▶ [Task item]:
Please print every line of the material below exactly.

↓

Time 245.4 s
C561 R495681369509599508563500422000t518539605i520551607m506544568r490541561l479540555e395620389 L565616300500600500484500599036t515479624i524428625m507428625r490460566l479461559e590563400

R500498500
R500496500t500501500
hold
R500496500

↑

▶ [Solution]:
Time 245.4 s
C561 R495681369509599508563500422000t518539605i520551607m506544568r490541561l479540555e395620389 L565616300500600500484500599036t515479624i524428625m507428625r490460566l479461559e590563400

R500498500
R500496500t500501500
hold
R500496500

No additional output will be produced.